Farm Collector

Reunion Reports

Pres. 263 W. George St. Yoe, Pennsylvania

The Early American Steam Engine and Old Equipment Society, Inc.
held its fifth Annual Show at Stewarts town, Penna. July 12, 13 and
14th under the theme ‘Steam-O-Rama’.

I was deeply impressed with the cooperation of all the officers
and members of the society and express my sincere gratitude to all
who contributed toward making this show a success.

An amazing and delightful experience is in store for anyone who
has the opportunity to view the Mechanical Variety Show in action.
The show is the brainchild of Dr. J. J. Hochhalter, Optometrist, of
Steele, North Dakota. Dr. Hochhalter completed the creation in the
spring of 1961. The show itself incorporates a variety of
mechanical toys and dolls in action, all powered by a steam engine.
A tiny model thresher with a man pitching bundles, woman pumping
water, dog that moves, blacksmith pounding a lay, ferris wheel,
whirling trapeze artists, chicken feeding, dancing and others
boating, churning butter, announcer; many have movable arms. Two
even are designed with movable chins that make them appear to talk.
The idea for the mechanical display was born after Dr. Hochhalter
had successfully made and shown a smaller model steam engine and
threshing machine in 1956; he began work on the toys and larger
steam engine that year, finishing the project almost six years
later. The show is mounted on a trailer which has hinged sides that
form a roof for the concession. Canvas curtains are also used.

There is a lot of hard work connected with putting on a show of
this type. First of all, there is wheat to be cut with a binder,
then hauled to the grounds to be threshed during the show.
Following this demonstration the straw is baled. Logs are brought
in for the saw-mill, shingle bolts, coal for the steam engines,
engines, oil-pulls, tractors, small gasoline engines and museum
pieces collected and brought in. Cider must be made and apples
‘schnitzed’ for the apple butter.

The Ladies Auxiliary under the leadership of Mrs. Eugene Crotts
deserves much of the credit for a successful show. They worked very
diligently in preparing and serving the meals. They also have the
hobby tent. Their projects consist of aprons, bonnets, needlework
and ceramics by the Ebersols of Lancaster Co.

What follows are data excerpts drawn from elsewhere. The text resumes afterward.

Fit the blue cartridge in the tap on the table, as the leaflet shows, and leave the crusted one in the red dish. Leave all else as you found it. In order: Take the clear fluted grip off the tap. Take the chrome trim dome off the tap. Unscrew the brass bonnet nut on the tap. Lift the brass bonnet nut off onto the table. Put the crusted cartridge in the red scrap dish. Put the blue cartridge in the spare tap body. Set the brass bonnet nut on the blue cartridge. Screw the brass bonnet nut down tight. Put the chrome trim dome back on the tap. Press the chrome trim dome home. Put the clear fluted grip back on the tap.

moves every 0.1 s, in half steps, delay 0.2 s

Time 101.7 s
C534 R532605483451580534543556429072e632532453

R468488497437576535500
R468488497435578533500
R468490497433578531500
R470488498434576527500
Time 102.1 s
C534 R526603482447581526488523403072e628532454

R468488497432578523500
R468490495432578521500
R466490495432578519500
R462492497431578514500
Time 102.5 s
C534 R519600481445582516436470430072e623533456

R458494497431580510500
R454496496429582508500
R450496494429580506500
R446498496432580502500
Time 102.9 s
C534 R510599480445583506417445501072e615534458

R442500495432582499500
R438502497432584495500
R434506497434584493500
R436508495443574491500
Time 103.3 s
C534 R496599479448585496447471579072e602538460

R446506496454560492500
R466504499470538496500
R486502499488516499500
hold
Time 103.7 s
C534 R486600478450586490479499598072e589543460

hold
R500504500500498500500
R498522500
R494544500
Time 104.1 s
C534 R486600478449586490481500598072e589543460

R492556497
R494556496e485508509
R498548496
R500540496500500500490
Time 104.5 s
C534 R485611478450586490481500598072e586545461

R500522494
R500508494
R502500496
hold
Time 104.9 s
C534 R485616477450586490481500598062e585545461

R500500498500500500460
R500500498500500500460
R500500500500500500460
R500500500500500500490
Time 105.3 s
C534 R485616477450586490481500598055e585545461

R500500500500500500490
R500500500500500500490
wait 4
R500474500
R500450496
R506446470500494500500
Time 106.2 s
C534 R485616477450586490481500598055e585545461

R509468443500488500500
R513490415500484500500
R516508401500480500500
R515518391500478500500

The 4-H Club deserves mention also. The boys worked in the
parking lot and the girls demonstrated their projects and sold home
made candies and cookies.

A very rare musical instrument called a Uniphone was on display
and played by several persons.

Bob Bohaty of Long Island, N. Y. brought his 1899 Loco mobile
Steamer and Art Crafts of Akron, Ohio brought a small hot-air
engine. The Lancaster Brothers of Mt. Savage, Md. had their model
steam engine and thrashing rig on display. We extend a most cordial
invitation to any one who has engines, models or antique cars to
bring them to our show in ’63.

Frank McGuffin of Washington D. C. created a ‘First’ for
us. He had a platform built for people to ascend in to a steam
engine and having the mechanism and operation explained by an
engineer.

There are those steam engine clubs within a radius of fifty
miles and I extend to them my sincere thanks for their bringing
engines and in helping with the show.

Evening entertainment was provided by the ‘Country Music
Night Hawks’, the ‘4-H Club Band’ and the ‘Saw-Mill
Gang’.

We have one performer of whom we are very proud. He is
‘Silver’ who operates the dog-tread mill. For a country
dog, he likes to show off and just can’t wait to put on his
act. Silver also goes to other steam shows. His next appearance
will be at the Maryland Steam Show.

Since this show is history we’ll be looking forward to
seeing you in ’63. If you are tired of Steam Engine Shows think
of this motto ‘Silver To See In ’63’.